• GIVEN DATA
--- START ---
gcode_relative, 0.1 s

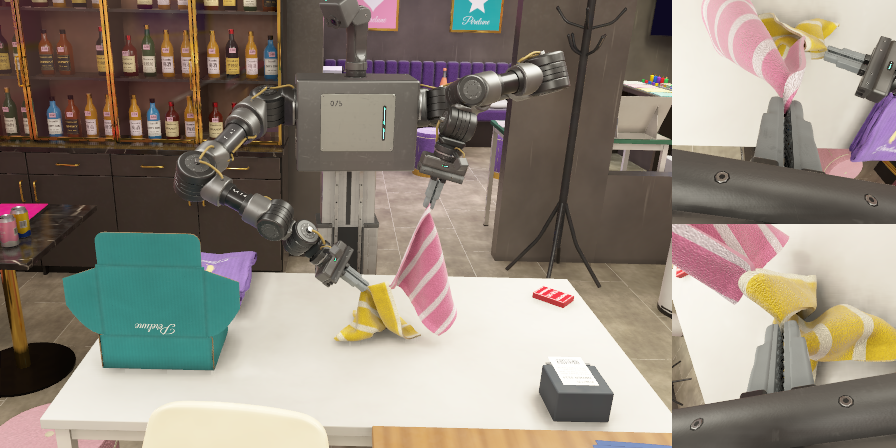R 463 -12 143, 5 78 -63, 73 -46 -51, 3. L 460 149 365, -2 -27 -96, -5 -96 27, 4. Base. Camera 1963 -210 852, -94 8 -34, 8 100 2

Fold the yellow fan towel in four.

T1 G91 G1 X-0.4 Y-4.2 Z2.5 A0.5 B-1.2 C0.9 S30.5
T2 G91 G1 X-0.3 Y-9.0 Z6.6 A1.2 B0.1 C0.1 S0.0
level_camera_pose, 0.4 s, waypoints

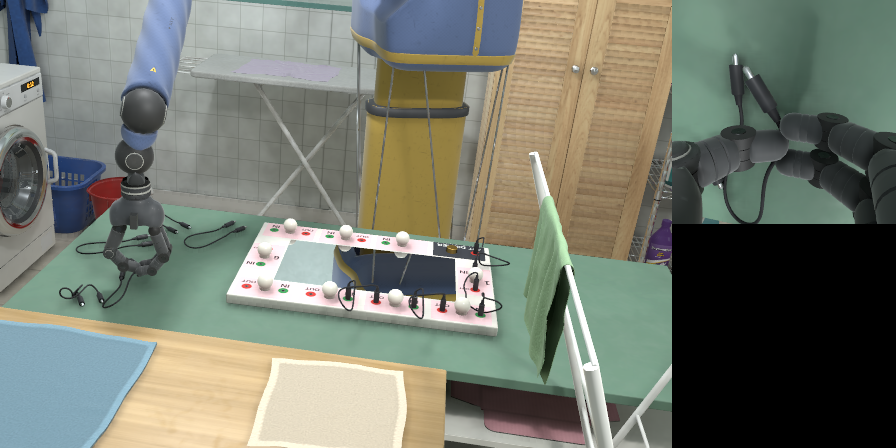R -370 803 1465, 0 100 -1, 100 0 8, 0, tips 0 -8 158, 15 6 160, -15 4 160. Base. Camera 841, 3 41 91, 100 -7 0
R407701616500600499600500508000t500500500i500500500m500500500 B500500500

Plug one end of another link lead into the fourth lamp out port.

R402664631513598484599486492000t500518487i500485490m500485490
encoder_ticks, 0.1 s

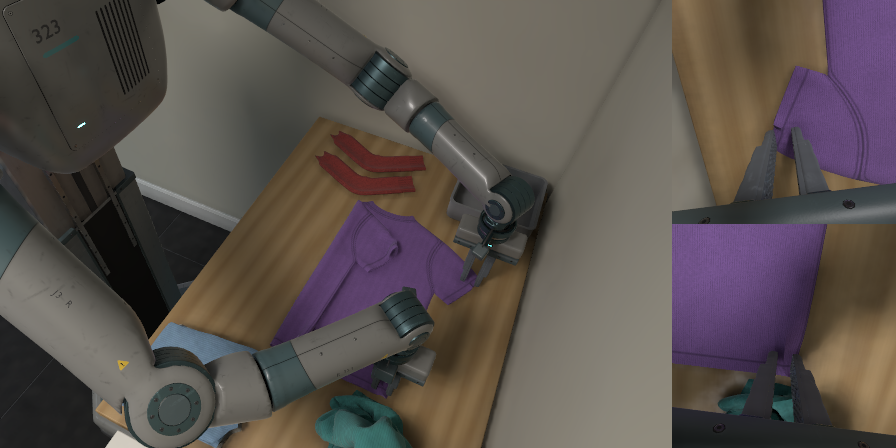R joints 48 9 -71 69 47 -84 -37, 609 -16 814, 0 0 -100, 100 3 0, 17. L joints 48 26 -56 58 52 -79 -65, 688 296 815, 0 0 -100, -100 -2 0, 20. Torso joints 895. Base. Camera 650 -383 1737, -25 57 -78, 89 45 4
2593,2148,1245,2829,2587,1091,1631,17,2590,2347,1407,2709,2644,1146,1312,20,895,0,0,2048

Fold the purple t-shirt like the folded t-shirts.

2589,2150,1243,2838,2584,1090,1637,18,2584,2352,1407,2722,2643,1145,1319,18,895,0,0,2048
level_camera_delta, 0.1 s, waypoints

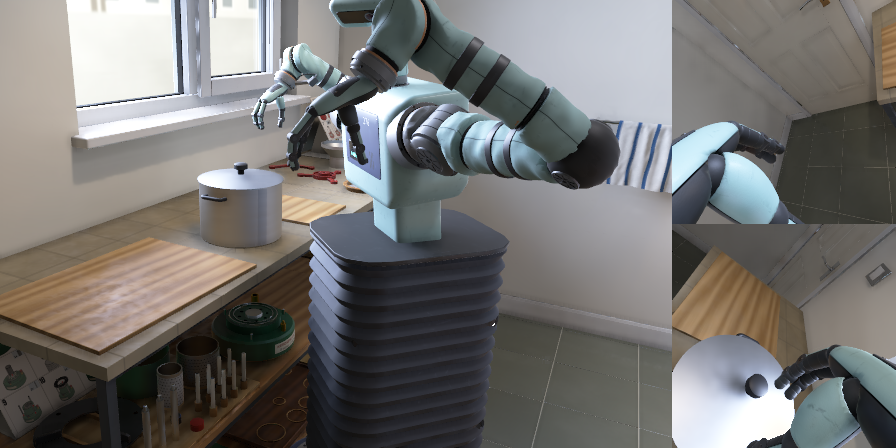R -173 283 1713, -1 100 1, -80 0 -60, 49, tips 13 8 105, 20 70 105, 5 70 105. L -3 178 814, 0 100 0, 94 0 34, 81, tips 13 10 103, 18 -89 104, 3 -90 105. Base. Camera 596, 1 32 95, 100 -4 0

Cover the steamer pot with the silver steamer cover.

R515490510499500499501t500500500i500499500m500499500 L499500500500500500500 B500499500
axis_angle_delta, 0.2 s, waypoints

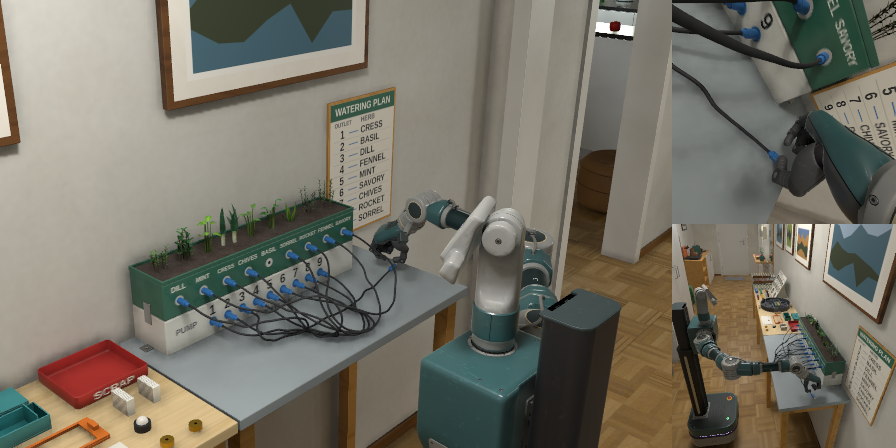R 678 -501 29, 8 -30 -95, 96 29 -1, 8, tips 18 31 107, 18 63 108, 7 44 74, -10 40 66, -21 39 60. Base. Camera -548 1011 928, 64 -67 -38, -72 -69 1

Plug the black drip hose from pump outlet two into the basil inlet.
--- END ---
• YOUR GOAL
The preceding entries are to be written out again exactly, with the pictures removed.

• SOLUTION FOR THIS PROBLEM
gcode_relative, 0.1 s

R 463 -12 143, 5 78 -63, 73 -46 -51, 3. L 460 149 365, -2 -27 -96, -5 -96 27, 4. Base. Camera 1963 -210 852, -94 8 -34, 8 100 2

Fold the yellow fan towel in four.

T1 G91 G1 X-0.4 Y-4.2 Z2.5 A0.5 B-1.2 C0.9 S30.5
T2 G91 G1 X-0.3 Y-9.0 Z6.6 A1.2 B0.1 C0.1 S0.0
level_camera_pose, 0.4 s, waypoints

R -370 803 1465, 0 100 -1, 100 0 8, 0, tips 0 -8 158, 15 6 160, -15 4 160. Base. Camera 841, 3 41 91, 100 -7 0
R407701616500600499600500508000t500500500i500500500m500500500 B500500500

Plug one end of another link lead into the fourth lamp out port.

R402664631513598484599486492000t500518487i500485490m500485490
encoder_ticks, 0.1 s

R joints 48 9 -71 69 47 -84 -37, 609 -16 814, 0 0 -100, 100 3 0, 17. L joints 48 26 -56 58 52 -79 -65, 688 296 815, 0 0 -100, -100 -2 0, 20. Torso joints 895. Base. Camera 650 -383 1737, -25 57 -78, 89 45 4
2593,2148,1245,2829,2587,1091,1631,17,2590,2347,1407,2709,2644,1146,1312,20,895,0,0,2048

Fold the purple t-shirt like the folded t-shirts.

2589,2150,1243,2838,2584,1090,1637,18,2584,2352,1407,2722,2643,1145,1319,18,895,0,0,2048
level_camera_delta, 0.1 s, waypoints

R -173 283 1713, -1 100 1, -80 0 -60, 49, tips 13 8 105, 20 70 105, 5 70 105. L -3 178 814, 0 100 0, 94 0 34, 81, tips 13 10 103, 18 -89 104, 3 -90 105. Base. Camera 596, 1 32 95, 100 -4 0

Cover the steamer pot with the silver steamer cover.

R515490510499500499501t500500500i500499500m500499500 L499500500500500500500 B500499500
axis_angle_delta, 0.2 s, waypoints

R 678 -501 29, 8 -30 -95, 96 29 -1, 8, tips 18 31 107, 18 63 108, 7 44 74, -10 40 66, -21 39 60. Base. Camera -548 1011 928, 64 -67 -38, -72 -69 1

Plug the black drip hose from pump outlet two into the basil inlet.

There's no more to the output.